The Rodovia Presidente Dutra, (BR-116 - or SP-060 in the state of São Paulo), colloquially known as Via Dutra is a federal highway which runs through the eastern part of the state of São Paulo and southwestern region of the state of Rio de Janeiro. It is the part of the route BR-116 connecting the city of São Paulo to the city of Rio de Janeiro.

It covers a total distance of 402 km, starting at the Trevo das Margaridas in Rio de Janeiro and ending at the junction with Marginal Tietê in São Paulo. It merges with Rodovia Ayrton Senna in the county of Guararema and has junctions with the Rodovia Fernão Dias, the BR-354 and the BR-459. The highway largely follows the Paraíba do Sul river valley.

The Via Dutra is considered the most important Brazilian highway since it connects the two biggest and most important cities of Brazil and runs through one of the richest regions of the country, the Paraíba Valley.

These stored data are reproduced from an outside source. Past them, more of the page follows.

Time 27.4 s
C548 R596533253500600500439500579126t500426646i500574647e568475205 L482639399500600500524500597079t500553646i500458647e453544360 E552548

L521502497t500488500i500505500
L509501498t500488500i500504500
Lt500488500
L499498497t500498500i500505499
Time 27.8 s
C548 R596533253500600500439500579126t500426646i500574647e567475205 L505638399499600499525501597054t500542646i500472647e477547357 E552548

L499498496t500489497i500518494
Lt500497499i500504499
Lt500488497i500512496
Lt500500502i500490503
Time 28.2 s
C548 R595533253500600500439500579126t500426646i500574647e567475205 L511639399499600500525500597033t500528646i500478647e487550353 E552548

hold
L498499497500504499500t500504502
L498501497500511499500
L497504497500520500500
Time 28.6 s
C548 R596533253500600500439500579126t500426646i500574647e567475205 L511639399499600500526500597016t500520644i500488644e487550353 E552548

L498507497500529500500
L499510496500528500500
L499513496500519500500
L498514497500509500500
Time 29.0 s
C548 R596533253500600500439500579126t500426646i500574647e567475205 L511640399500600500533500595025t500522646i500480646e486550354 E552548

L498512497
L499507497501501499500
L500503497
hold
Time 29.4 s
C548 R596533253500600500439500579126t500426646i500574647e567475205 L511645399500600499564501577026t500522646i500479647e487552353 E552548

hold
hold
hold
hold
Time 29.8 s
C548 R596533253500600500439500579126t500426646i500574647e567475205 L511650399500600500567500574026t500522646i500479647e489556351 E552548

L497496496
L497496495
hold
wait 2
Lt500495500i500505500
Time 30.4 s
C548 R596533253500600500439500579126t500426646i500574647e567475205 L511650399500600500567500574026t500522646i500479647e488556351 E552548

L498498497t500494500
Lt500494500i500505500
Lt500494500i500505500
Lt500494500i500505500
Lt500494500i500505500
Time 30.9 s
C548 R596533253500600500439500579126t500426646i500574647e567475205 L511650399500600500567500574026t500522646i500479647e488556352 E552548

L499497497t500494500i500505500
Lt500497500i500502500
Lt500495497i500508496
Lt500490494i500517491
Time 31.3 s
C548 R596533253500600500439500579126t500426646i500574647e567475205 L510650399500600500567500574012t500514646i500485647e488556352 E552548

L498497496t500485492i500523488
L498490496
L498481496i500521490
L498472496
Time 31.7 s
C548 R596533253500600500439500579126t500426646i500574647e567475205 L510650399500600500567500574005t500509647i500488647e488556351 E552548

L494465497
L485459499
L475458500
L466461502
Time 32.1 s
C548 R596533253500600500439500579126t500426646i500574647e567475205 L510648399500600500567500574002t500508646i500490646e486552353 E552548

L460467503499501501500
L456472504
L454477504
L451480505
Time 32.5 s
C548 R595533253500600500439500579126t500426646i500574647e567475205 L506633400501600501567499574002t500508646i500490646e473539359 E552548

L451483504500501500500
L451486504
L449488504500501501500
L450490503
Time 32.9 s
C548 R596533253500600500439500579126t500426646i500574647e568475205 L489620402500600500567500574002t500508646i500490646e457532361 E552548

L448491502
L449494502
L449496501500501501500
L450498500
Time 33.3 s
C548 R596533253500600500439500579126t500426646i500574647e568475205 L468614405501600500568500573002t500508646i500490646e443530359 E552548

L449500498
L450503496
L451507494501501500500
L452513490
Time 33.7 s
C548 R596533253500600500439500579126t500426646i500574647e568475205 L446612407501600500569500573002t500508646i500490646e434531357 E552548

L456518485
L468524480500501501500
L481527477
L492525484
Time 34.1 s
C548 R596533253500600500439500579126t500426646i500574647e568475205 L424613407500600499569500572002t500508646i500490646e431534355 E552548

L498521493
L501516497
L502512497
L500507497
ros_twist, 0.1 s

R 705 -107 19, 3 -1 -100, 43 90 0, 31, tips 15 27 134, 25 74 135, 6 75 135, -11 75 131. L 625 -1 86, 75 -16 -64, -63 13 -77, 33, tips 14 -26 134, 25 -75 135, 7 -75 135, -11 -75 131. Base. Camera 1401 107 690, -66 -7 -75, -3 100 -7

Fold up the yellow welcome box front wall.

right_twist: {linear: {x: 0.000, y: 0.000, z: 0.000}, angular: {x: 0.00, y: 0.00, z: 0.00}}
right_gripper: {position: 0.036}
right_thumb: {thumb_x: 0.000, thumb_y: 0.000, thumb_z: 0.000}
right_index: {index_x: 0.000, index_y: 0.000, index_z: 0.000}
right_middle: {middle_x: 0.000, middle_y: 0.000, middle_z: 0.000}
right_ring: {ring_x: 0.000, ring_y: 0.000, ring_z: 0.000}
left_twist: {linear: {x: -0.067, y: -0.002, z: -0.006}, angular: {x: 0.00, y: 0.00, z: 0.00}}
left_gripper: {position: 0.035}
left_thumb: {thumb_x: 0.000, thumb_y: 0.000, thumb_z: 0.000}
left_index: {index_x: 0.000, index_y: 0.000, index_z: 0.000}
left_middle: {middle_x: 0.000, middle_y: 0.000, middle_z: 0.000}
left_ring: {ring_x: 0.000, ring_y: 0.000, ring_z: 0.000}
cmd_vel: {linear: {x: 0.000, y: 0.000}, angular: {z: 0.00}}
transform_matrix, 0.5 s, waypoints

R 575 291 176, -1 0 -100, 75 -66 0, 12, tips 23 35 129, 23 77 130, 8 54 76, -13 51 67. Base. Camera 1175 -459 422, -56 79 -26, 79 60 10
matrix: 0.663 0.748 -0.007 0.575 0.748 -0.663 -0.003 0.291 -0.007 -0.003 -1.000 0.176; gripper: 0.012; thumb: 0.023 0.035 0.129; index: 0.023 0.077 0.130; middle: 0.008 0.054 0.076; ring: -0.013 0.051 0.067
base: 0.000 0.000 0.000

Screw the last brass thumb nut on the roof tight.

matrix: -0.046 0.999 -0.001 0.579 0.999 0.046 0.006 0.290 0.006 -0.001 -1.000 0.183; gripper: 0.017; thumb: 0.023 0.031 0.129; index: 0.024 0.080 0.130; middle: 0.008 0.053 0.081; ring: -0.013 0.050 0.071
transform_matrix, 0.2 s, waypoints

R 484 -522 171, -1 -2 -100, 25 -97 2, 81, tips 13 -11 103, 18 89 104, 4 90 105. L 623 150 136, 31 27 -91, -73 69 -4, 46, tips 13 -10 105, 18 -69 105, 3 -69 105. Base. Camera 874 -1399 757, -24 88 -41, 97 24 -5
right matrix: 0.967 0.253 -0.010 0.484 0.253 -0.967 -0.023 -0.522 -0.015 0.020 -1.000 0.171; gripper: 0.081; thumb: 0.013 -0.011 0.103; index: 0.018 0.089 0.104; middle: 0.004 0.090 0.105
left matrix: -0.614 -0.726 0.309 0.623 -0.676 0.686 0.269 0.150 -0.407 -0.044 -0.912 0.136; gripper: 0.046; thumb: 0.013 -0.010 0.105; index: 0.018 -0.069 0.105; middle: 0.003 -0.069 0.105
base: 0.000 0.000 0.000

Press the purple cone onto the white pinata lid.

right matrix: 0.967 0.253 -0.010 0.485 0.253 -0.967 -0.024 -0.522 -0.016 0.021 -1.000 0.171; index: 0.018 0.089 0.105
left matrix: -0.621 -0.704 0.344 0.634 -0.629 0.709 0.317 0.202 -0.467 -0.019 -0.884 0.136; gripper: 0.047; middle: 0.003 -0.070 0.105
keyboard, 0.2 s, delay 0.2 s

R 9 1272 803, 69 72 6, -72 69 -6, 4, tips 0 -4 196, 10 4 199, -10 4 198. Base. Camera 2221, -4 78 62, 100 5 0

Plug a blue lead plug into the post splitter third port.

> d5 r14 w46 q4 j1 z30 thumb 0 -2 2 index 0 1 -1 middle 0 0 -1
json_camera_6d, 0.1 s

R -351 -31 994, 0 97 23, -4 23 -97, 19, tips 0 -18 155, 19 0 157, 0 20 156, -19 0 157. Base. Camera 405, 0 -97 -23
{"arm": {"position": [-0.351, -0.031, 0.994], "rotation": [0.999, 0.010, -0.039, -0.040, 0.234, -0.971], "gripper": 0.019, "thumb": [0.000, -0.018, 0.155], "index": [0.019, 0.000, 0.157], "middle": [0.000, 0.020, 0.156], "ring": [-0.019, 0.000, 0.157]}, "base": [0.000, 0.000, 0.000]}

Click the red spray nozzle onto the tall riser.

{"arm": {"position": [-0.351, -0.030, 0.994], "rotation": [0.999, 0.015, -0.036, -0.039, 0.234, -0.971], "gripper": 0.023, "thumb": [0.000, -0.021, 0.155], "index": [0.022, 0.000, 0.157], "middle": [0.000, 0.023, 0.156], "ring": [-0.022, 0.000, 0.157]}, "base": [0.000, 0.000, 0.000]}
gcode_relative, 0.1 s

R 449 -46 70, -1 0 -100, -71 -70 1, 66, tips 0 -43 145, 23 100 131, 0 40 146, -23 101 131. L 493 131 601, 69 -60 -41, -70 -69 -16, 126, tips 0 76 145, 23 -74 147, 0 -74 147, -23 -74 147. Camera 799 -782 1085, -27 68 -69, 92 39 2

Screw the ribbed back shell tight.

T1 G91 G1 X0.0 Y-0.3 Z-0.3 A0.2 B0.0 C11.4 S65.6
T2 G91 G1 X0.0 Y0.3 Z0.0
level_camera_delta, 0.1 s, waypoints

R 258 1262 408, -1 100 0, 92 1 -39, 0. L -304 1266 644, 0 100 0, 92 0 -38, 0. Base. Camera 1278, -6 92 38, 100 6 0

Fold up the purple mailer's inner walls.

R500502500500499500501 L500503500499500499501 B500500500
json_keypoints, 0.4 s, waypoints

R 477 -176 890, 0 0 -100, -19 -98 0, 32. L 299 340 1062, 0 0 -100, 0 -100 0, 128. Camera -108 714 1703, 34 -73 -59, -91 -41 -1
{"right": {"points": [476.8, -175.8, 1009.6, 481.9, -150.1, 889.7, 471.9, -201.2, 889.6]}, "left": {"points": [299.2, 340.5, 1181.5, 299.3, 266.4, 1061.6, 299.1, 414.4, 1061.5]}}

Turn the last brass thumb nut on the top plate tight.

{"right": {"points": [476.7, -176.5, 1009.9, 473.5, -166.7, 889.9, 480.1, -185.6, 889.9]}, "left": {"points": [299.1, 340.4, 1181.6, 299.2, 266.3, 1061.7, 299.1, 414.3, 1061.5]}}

It is also the most important connection between the Southern Region and the Northeast Region. It is named after former Brazilian president Eurico Gaspar Dutra, who inaugurated the highway.

The highway was managed by CCR NovaDutra in 1996 until March 2022, when CCR RioSP took over management.

==History==
The first road between the city of São Paulo and the city of Rio de Janeiro was built by the Washington Luis government and inaugurated on Saturday, 5 May 1928.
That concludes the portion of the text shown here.